Authorization: Bearer <your_jwt_token>

Quick Start Example

curl -X POST https://your-utmstack-instance.com/api/authenticate 
  -H "Content-Type: application/json" 
  -d '{"username":"your_username","password":"your_password"}'
{
  "id_token": "eyJhbGciOiJIUzI1NiIsInR5cCI6IkpXVCJ9.eyJzdWIiOiJ1c2VybmFtZSIsImF1dGgiOiJST0xFX0FETUlOIn0.signature",
  "authenticated": true
}

Request/Response Format

Content Type

All API requests and responses use JSON format:

Content-Type: application/json

Request Structure

Most endpoints expect JSON in the request body:

{
  "field": "value",
  "array": ["item1", "item2"],
  "nested": {
    "property": "value"
  }
}

Response Structure

Successful responses typically return:

  • Search endpoints: Array of objects

  • Update endpoints: HTTP 200 with empty body

  • Error responses: JSON object with error details

Rate Limiting

ℹ️ Info: UTMStack implements rate limiting to ensure API stability. If you exceed the rate limit, you'll receive a 429 Too Many Requests response.

Best Practices

  • Implement exponential backoff for retries

  • Cache authentication tokens instead of re-authenticating for each request

  • Batch operations when possible to reduce API calls

  • Use appropriate page sizes for search operations

Error Handling

Standard Error Response

{
  "error": "Error description",
  "message": "Detailed error message",
  "timestamp": "2024-10-16T10:30:00.000Z",
  "status": 400
}

SDK and Libraries

Note: Currently, UTMStack provides REST API endpoints.
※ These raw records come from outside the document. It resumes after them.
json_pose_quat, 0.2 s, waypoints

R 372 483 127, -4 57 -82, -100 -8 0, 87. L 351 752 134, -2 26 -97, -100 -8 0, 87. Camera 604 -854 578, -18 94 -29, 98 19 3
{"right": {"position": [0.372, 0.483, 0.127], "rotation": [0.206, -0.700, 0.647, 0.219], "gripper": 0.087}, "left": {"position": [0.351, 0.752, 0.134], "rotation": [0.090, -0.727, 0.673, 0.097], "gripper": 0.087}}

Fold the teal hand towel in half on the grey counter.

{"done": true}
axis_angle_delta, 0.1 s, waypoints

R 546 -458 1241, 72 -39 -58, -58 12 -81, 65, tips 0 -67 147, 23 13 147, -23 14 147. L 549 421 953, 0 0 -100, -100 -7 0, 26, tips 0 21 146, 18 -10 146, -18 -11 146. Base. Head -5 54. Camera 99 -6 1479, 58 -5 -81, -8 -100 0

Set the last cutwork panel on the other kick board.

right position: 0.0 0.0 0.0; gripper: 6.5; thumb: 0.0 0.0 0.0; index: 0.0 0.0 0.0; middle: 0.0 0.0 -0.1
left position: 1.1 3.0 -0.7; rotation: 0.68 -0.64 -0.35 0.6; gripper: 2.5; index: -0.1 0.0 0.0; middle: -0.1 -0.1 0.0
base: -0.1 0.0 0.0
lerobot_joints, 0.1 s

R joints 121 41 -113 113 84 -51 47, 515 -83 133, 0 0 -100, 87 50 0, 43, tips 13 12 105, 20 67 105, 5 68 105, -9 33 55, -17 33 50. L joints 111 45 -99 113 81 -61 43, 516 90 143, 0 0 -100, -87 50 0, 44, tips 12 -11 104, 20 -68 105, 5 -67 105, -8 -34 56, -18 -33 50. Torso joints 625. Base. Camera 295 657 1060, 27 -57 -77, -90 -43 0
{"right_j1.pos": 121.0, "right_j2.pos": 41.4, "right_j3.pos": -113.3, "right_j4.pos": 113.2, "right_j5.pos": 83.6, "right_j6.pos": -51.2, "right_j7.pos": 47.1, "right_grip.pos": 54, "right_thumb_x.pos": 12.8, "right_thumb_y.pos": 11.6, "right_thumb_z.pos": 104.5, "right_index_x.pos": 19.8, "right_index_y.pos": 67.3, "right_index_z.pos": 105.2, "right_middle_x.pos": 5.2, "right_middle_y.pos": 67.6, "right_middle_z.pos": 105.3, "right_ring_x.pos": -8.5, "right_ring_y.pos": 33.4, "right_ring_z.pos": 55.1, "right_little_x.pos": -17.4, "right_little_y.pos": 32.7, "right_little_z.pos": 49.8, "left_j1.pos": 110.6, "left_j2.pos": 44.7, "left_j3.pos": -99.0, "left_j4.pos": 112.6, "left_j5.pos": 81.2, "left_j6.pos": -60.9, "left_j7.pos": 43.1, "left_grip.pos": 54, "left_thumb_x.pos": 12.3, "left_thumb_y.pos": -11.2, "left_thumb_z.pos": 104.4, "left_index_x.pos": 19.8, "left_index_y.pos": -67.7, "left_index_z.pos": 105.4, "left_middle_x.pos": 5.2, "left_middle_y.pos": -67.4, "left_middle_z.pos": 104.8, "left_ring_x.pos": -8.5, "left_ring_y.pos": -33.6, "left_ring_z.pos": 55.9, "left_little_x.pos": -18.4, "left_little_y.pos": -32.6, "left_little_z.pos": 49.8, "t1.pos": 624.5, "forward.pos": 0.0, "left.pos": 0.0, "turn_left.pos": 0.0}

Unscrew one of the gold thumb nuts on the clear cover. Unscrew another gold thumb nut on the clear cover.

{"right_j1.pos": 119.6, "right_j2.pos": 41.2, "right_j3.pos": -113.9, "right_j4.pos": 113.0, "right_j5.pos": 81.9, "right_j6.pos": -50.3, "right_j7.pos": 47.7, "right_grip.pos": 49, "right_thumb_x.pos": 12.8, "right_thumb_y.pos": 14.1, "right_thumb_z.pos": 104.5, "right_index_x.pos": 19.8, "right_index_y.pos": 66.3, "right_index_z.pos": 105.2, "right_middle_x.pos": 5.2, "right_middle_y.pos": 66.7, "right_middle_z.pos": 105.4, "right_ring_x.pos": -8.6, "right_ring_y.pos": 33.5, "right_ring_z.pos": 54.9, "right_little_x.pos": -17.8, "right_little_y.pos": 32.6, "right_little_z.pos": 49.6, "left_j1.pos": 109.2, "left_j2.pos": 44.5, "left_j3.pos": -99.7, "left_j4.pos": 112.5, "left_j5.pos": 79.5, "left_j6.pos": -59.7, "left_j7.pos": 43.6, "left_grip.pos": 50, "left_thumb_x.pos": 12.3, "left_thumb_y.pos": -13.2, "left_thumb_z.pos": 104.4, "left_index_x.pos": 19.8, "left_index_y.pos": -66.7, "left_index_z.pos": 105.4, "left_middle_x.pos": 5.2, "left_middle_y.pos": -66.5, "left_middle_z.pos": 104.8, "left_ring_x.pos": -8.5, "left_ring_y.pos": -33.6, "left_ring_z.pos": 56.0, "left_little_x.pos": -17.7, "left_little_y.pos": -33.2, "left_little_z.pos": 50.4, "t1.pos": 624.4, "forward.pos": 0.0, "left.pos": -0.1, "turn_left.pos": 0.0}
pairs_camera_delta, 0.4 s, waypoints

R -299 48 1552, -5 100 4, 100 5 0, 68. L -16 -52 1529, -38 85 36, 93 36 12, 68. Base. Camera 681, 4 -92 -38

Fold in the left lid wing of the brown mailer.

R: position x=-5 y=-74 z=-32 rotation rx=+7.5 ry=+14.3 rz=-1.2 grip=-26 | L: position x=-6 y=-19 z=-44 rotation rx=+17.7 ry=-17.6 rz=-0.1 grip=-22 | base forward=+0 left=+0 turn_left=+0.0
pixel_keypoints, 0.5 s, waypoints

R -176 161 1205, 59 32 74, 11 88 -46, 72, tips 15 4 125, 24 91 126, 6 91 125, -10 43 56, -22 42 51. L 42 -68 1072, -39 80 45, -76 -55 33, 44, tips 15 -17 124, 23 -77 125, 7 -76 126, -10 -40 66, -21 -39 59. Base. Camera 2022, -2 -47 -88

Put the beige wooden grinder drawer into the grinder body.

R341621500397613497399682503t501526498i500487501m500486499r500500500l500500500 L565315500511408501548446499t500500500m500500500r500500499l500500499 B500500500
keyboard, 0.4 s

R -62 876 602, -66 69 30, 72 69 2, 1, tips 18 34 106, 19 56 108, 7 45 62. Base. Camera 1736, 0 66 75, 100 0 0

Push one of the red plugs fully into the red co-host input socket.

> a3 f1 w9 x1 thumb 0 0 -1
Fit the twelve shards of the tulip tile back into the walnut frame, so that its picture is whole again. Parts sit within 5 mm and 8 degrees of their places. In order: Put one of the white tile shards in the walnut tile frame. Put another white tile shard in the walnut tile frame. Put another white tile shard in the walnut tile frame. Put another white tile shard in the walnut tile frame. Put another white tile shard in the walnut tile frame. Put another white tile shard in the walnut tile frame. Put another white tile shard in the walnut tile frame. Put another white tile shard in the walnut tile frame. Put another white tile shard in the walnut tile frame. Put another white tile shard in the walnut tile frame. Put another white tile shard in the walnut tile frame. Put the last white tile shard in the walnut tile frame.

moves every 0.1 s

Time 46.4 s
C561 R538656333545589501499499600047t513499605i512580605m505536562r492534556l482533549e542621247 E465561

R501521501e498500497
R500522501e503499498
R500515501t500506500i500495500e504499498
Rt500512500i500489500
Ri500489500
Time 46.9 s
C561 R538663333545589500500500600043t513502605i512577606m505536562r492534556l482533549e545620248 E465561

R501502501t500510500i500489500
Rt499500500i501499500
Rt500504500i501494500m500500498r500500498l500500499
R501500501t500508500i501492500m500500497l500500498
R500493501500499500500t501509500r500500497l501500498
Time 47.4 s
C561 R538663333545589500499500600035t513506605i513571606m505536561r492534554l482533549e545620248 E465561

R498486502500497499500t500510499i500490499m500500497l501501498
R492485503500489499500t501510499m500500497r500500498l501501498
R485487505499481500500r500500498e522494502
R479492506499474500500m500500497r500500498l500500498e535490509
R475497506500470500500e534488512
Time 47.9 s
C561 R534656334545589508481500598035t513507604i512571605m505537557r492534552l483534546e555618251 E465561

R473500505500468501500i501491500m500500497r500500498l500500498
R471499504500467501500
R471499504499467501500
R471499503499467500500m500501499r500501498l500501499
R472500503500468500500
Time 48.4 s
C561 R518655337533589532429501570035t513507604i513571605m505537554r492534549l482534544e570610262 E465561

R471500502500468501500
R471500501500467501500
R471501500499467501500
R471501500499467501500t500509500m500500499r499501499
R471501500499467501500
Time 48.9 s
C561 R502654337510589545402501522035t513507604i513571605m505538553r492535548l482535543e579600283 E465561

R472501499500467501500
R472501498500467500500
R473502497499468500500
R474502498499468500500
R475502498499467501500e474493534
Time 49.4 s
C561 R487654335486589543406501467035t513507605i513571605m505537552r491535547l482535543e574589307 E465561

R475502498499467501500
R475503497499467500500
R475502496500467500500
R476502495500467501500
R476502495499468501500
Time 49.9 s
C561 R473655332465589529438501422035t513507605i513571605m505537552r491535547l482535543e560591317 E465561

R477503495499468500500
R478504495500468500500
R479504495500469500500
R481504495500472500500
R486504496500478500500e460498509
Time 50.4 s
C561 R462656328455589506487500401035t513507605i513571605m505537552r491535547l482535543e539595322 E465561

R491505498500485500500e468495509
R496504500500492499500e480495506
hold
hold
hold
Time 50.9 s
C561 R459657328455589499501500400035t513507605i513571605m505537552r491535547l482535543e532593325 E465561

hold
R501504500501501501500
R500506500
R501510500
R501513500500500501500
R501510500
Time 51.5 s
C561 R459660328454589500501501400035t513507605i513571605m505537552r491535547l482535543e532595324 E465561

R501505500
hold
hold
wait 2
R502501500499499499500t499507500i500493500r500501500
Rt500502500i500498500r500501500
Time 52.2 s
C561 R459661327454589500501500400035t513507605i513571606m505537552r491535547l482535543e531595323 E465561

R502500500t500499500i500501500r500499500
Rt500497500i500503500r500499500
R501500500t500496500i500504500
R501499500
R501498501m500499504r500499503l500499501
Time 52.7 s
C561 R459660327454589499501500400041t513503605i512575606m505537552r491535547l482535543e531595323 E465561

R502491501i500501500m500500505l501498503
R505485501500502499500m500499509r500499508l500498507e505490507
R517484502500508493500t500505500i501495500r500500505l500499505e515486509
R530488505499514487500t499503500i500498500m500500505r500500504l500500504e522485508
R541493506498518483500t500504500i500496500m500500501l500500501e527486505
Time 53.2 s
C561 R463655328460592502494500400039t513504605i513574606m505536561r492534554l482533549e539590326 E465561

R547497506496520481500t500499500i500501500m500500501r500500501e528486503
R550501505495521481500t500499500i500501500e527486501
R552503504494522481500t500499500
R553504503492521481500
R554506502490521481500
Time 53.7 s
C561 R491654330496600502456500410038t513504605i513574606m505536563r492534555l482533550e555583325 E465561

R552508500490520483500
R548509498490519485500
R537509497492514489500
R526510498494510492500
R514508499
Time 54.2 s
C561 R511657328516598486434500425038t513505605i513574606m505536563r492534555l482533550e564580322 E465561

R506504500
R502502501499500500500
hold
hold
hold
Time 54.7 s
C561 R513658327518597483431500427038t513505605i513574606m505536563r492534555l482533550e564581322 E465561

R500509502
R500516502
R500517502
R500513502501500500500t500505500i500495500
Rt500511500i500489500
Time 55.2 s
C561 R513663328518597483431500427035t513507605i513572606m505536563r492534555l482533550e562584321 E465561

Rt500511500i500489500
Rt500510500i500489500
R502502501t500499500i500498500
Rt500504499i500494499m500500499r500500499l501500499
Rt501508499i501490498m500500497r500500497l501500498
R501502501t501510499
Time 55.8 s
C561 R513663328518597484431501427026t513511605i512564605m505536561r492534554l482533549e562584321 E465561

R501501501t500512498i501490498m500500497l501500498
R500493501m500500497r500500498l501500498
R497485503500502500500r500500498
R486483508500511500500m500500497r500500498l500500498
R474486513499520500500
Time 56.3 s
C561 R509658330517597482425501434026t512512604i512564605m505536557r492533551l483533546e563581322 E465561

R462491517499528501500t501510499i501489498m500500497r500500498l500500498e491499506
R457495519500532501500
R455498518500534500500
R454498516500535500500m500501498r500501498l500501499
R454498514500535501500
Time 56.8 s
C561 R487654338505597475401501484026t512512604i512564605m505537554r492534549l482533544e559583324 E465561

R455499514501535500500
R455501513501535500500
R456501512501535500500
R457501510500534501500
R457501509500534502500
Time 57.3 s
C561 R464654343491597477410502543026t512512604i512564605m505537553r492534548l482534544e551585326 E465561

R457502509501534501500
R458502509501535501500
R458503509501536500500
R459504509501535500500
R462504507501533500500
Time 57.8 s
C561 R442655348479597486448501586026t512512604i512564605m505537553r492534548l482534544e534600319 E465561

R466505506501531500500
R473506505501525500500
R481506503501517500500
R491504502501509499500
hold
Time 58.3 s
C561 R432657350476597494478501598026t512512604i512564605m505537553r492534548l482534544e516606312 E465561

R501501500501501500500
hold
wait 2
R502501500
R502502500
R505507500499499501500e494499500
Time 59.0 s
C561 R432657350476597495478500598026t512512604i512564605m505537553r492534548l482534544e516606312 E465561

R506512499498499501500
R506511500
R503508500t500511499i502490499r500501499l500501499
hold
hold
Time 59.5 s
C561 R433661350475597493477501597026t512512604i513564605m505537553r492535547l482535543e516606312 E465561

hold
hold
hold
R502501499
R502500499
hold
Community SDKs and libraries may be available for specific programming languages.

  • JavaScript: fetch, axios

  • Python: requests, httpx

  • Java: OkHttp, Apache HttpClient

  • C#: HttpClient

  • Go: net/http

  • PHP: Guzzle, cURL

Version Information

  • API Version: v1.0

  • Documentation Version: 2025.10

  • Last Updated: October 2025

💡 Tip: This documentation is actively maintained. Check back regularly for updates and new endpoint additions.